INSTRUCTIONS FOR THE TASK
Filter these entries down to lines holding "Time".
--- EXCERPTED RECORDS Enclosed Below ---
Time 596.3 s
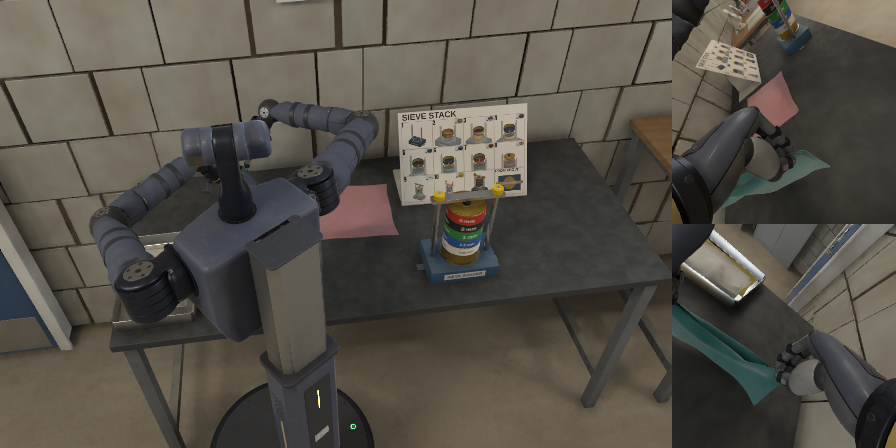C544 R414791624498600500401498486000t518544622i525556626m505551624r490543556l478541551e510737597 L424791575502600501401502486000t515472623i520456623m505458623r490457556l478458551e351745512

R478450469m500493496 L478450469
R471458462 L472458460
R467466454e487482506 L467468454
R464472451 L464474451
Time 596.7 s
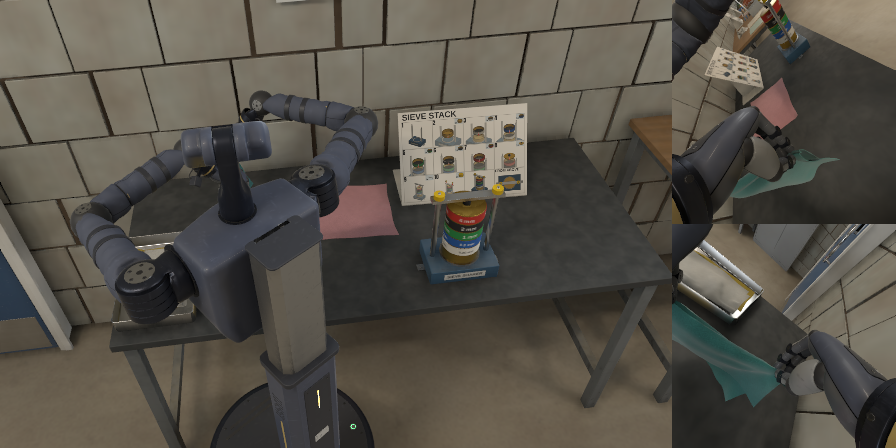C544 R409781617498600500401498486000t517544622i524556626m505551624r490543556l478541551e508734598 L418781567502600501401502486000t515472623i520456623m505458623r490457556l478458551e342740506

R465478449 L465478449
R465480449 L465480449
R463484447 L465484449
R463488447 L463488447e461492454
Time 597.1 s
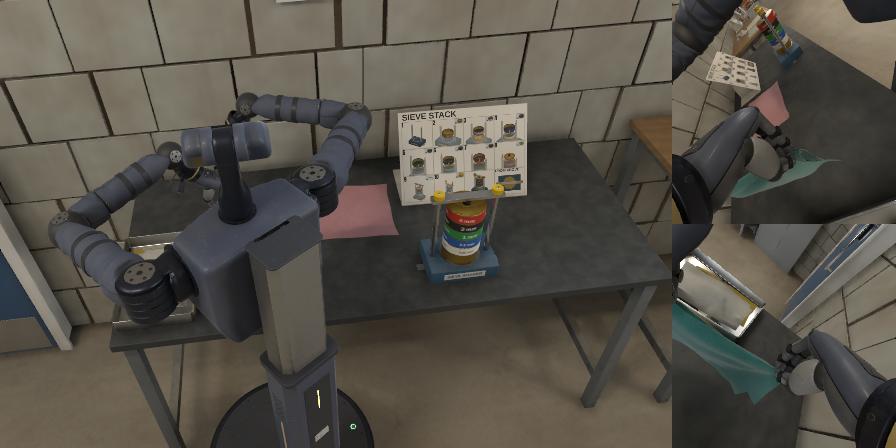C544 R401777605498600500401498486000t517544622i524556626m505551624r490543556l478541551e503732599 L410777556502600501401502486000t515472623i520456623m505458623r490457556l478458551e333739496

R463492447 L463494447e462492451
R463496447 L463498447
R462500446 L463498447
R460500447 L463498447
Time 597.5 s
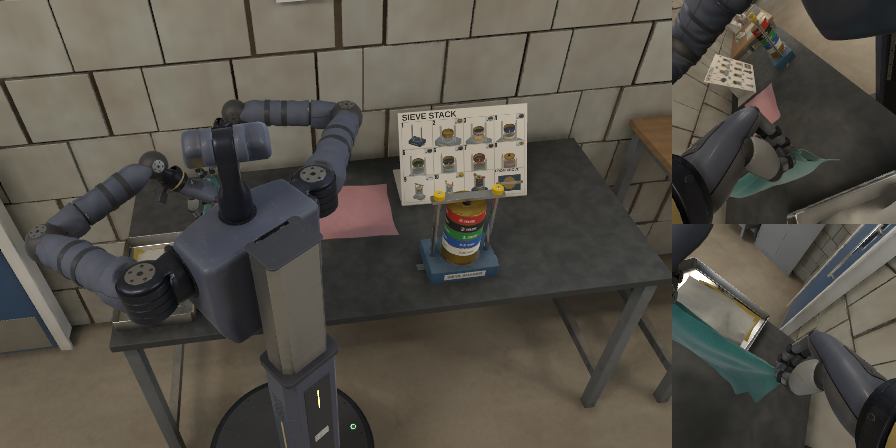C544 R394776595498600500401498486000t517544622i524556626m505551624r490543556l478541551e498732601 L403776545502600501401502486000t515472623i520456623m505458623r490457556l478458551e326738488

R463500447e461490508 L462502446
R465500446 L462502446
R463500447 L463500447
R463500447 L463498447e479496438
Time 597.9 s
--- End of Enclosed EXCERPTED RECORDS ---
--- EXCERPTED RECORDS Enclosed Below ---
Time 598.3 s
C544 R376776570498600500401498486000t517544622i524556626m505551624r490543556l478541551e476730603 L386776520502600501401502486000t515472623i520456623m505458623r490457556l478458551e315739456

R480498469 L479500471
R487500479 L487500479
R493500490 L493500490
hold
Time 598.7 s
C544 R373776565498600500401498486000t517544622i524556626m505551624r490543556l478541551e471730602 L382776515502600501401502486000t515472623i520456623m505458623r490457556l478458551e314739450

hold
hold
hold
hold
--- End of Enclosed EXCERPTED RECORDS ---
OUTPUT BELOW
Time 596.3 s
Time 596.7 s
Time 597.1 s
Time 597.5 s
Time 597.9 s
Time 598.3 s
Time 598.7 s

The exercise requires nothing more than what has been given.